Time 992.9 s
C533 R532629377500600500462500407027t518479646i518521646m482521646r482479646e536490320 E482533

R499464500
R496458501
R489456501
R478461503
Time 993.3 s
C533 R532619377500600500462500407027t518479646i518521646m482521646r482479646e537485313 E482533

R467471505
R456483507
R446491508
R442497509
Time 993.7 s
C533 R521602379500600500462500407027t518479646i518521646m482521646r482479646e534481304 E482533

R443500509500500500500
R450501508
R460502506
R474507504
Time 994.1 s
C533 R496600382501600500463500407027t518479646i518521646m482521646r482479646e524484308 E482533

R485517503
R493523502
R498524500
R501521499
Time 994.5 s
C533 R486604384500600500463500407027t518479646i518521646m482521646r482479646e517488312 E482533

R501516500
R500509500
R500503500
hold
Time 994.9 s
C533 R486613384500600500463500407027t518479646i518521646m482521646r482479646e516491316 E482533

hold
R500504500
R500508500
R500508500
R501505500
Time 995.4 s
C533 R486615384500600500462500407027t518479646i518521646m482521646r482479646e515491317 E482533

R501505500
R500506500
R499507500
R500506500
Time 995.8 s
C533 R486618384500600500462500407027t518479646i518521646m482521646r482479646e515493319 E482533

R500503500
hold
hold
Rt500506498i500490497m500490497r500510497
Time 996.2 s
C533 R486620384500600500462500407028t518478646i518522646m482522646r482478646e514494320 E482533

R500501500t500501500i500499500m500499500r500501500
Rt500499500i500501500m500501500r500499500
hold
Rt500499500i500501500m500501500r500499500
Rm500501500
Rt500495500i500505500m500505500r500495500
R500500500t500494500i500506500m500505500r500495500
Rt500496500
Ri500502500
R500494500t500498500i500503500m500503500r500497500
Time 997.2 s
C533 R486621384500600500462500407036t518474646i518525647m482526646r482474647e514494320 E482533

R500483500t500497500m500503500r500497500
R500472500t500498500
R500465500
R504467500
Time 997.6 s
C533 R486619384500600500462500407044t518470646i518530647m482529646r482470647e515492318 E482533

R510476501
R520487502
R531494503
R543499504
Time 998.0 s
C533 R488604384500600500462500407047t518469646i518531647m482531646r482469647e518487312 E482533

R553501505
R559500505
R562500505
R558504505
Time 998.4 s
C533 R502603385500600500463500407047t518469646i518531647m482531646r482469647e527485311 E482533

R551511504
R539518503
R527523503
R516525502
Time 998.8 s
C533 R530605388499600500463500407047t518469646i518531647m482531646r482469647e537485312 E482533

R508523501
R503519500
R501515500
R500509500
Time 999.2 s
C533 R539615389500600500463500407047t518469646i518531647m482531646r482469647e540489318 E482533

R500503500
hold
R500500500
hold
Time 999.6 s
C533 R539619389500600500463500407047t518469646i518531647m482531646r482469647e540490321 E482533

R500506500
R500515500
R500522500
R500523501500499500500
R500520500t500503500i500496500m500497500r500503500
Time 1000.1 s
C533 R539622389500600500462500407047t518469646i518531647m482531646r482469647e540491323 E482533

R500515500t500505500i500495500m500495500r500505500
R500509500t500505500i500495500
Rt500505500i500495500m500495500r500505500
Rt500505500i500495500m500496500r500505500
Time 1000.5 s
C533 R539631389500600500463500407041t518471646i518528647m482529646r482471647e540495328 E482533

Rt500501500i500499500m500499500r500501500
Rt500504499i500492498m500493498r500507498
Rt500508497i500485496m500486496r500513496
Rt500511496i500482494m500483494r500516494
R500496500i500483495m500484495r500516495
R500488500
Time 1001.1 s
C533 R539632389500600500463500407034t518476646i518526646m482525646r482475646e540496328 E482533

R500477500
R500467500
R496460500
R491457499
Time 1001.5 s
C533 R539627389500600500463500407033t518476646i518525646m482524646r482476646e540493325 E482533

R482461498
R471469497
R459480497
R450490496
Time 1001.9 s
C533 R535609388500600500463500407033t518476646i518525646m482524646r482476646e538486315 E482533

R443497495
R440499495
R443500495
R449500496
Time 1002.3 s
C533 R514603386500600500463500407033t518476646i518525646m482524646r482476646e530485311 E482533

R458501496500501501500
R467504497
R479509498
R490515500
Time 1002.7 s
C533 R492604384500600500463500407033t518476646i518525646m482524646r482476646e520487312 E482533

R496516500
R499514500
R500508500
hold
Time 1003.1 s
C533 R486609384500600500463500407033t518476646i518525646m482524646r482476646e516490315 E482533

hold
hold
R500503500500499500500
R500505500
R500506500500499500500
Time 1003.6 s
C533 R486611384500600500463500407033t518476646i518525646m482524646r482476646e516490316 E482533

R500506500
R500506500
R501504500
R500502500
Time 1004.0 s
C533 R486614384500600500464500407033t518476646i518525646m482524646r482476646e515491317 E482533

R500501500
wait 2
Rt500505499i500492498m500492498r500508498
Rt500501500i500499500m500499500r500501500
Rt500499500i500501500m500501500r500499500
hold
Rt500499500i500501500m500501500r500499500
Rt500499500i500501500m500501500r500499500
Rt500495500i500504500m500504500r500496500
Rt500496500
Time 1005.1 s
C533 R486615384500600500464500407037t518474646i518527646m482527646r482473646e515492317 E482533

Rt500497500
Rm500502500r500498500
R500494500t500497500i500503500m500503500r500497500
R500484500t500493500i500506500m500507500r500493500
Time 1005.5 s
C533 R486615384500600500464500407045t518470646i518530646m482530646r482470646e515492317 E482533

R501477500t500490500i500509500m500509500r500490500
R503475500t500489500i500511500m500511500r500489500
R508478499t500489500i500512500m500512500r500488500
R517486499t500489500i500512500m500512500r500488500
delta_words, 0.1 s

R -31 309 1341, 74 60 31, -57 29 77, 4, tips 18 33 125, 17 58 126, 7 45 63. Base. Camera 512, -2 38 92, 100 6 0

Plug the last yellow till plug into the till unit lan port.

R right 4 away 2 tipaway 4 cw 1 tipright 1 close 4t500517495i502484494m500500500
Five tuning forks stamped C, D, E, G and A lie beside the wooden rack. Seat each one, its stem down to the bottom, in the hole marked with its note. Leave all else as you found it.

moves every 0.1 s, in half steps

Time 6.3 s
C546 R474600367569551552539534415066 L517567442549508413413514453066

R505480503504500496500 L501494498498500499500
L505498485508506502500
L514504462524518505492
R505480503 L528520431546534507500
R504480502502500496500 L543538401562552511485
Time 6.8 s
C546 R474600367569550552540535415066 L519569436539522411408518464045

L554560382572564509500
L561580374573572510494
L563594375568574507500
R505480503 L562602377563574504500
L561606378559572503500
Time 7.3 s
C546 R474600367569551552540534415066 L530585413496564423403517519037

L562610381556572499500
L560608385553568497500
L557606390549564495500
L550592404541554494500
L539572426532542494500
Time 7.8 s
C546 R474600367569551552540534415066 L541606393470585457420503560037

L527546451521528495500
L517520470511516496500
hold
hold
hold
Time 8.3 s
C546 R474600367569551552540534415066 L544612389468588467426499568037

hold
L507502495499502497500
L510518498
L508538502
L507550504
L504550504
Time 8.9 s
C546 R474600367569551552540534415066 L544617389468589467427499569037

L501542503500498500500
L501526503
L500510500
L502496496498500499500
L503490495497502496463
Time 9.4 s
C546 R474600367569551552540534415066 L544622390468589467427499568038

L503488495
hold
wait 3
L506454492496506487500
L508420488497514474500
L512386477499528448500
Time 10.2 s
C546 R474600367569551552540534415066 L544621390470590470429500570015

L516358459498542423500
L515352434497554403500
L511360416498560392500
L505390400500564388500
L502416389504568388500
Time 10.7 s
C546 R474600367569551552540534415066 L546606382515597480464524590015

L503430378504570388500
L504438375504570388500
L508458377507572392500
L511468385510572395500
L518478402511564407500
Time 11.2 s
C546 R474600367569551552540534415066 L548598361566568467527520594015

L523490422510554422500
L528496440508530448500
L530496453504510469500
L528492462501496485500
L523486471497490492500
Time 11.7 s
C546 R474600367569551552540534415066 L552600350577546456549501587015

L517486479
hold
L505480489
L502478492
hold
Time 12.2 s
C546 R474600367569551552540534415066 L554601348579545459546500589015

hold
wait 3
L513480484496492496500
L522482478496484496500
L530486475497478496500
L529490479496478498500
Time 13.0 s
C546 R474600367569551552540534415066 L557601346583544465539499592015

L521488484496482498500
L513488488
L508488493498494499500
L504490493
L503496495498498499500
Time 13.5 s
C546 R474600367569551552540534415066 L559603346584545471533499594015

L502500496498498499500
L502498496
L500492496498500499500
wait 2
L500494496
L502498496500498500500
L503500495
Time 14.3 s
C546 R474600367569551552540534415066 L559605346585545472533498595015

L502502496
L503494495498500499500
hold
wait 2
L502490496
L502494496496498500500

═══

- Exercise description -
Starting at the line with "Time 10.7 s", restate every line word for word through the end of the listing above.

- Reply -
Time 10.7 s
C546 R474600367569551552540534415066 L546606382515597480464524590015

L503430378504570388500
L504438375504570388500
L508458377507572392500
L511468385510572395500
L518478402511564407500
Time 11.2 s
C546 R474600367569551552540534415066 L548598361566568467527520594015

L523490422510554422500
L528496440508530448500
L530496453504510469500
L528492462501496485500
L523486471497490492500
Time 11.7 s
C546 R474600367569551552540534415066 L552600350577546456549501587015

L517486479
hold
L505480489
L502478492
hold
Time 12.2 s
C546 R474600367569551552540534415066 L554601348579545459546500589015

hold
wait 3
L513480484496492496500
L522482478496484496500
L530486475497478496500
L529490479496478498500
Time 13.0 s
C546 R474600367569551552540534415066 L557601346583544465539499592015

L521488484496482498500
L513488488
L508488493498494499500
L504490493
L503496495498498499500
Time 13.5 s
C546 R474600367569551552540534415066 L559603346584545471533499594015

L502500496498498499500
L502498496
L500492496498500499500
wait 2
L500494496
L502498496500498500500
L503500495
Time 14.3 s
C546 R474600367569551552540534415066 L559605346585545472533498595015

L502502496
L503494495498500499500
hold
wait 2
L502490496
L502494496496498500500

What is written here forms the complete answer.